The comparison between the two groups of patients for the variables of the continuous type was performed by means of Student’s t-test by calculating the 95% confidence interval. In the case of nonhomogeneity of the variances of the two groups, the nonparametric Mann–Whitney U test was used. The analysis of discrete or nominal parameters was performed using the Fisher’s exact test or the chi-square test. A P-value of at least <0.05 was considered significant.

Results

Twenty-four children were allergic to grass pollen and ragweed pollen and formed group A, while 23 were allergic only to ragweed pollen and formed group B (Table 1). The distribution of the clinical forms according to ARIA classification was as follows: in group A, four (16.7%) children had a mild intermittent AR, one (4.2%) a moderate-to-severe intermittent, eight (33.3%) a mild persistent, and eleven (45.8%) a moderate-to-severe persistent; in group B, six (26.1%) children had a mild intermittent AR, zero (0%) a moderate-to-severe intermittent, 12 (52.2%) a mild persistent, and five (21.7%) a moderate-to-severe persistent.

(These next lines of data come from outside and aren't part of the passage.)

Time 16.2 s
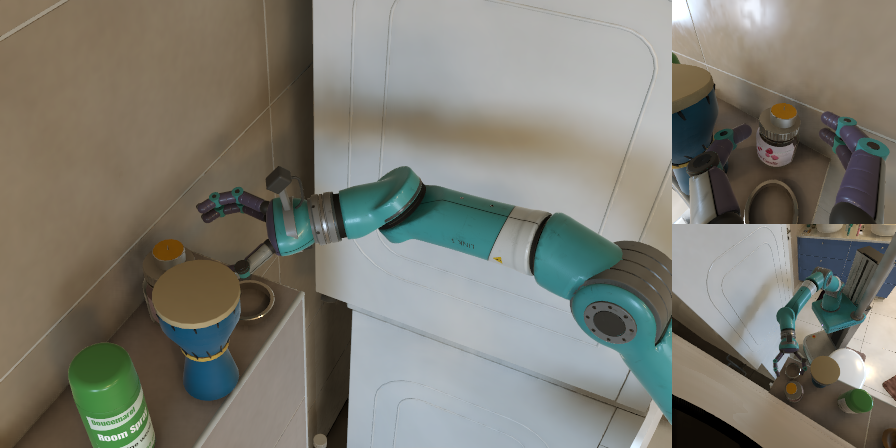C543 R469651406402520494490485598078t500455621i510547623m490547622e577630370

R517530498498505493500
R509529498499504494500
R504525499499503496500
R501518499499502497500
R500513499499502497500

None of these differences were statistically significant. Asthma was present in 25% of subjects in group A and in 30.4% of subjects in group B. The number of the considered comorbidities in the two groups is reported in Table 2. No significant difference was detected. The mean total nasal symptom score was 8.5±4.7 in patients allergic only to ragweed and 8.0±5.2 in patients allergic to both grass and ragweed pollen. The cell counts of neutrophils, eosinophils, lymphocytes/plasma cells, and mast cells, as assessed by nasal cytology, were high but not significantly different in subjects of group A and group B (Figure 1). Figure 2 shows a typical rhinocytogram obtained in patients with ragweed pollen allergy.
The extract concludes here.